Ночь перед Рождеством. Лучшие рождественские истории

Глава двенадцатая

Я тогда ни за что не хотел, чтобы Сакен допускал, будто я простил и скрыл полученную мною пощечину из-за того, чтобы мне можно было на службе оставаться. Ужасная глупость! Не все ли это равно? Теперь это кажется смешно, а в тогдашнем диком состоянии я в самом деле полагал немножко свою честь в таких пустяках, как постороннее мнение… Ночей не спал: одну ночь в карауле не спал, а потом три ночи не спал от волнения… Обидно было, что товарищи обо мне нехорошо думают и что Сакен обо мне нехорошо думает! Надо, видите, так, чтобы все о нас хорошо думали!..

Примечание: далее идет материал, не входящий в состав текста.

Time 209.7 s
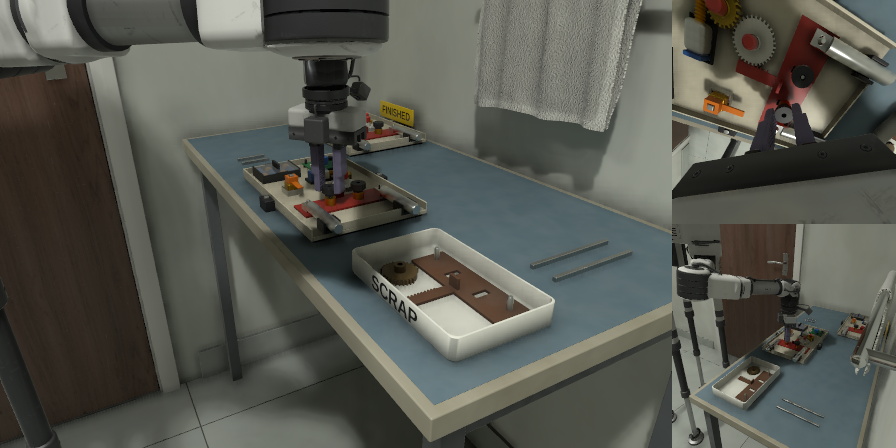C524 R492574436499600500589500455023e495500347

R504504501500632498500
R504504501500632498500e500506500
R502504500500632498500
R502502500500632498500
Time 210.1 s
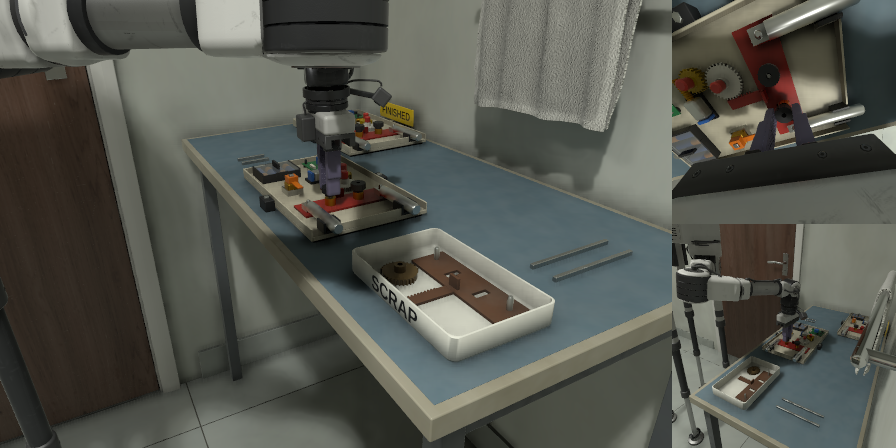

Опять из-за этого всю ночь не спал и на другой день встал рано и являюсь утром в сакенскую приемную. Там был только еще один аудитор, а потом и другие стали собираться. Жужжат между собою потихонечку, а у меня знакомых нет – я молчу и чувствую, что сон меня клонит, – совсем некстати. А глаза так и слипаются. И долго я тут со всеми вместе ожидал Сакена, потому что он в этот день, как нарочно, не выходил: все у себя в спальне перед чудотворной иконой молился. Он ведь был страшно богомолен: непременно каждый день читал утренние и вечерние молитвы и три акафиста, а то иногда зайдется до бесконечности. Случалось, до того уставал на коленях стоять, что даже падал и на ковре ничком лежал, а все молился. Мешать ему или как-нибудь перебить молитву считалось – боже сохрани! На это, кажется, даже при штурме никто бы не отважился, потому что помешать ему – все равно что дитя разбудить, когда оно не выспалось. Начнет кукситься и капризничать, и тогда его ничем не успокоишь. Адъютанты у него это знали, – иные и сами тоже были богомолы – другие притворялись. Он не разбирал и всех таких любил и поощрял.

Как только, бывало, он покажется, штабные сейчас различали, если он намолился, и тогда в хорошем расположении, и все бумаги несли, потому что, намолившись, он добр и тогда все подпишет.

На мою долю как раз такое счастие и досталось: как Сакен вышел ко всем в приемную, так один опытный говорит мне:

– Вы хорошо попали; нынче его обо всем можно просить; он теперь намолившись.

Я полюбопытствовал:

– Почему это заметно?

Опытный отвечает:

– Разве не видите – у него колени белеются, и над бровями светлые пятнышки… как будто свет сияет… Значит, будет ласковый.

Я сияния над бровями не отличил, а панталоны у него на коленях действительно были побелевши.

Со всеми он переговорил и всех отпустил, а меня оставил на самый послед и велел за собою в кабинет идти.

«Ну, – думаю, – тут будет развязка». И сон прошел.

Глава тринадцатая

В кабинете у него большая икона в дорогой ризе, на особом возвышении, и трисоставная лампада в три огня горит.

Сакен прежде всего подошел к иконе, перекрестился и поклонился в землю, а потом обернулся ко мне и говорит:

– Ваш полковой командир за вас заступается. Он вас даже хвалит – говорит, что вы были хороший офицер, но я не могу, чтобы вас оставить на службе!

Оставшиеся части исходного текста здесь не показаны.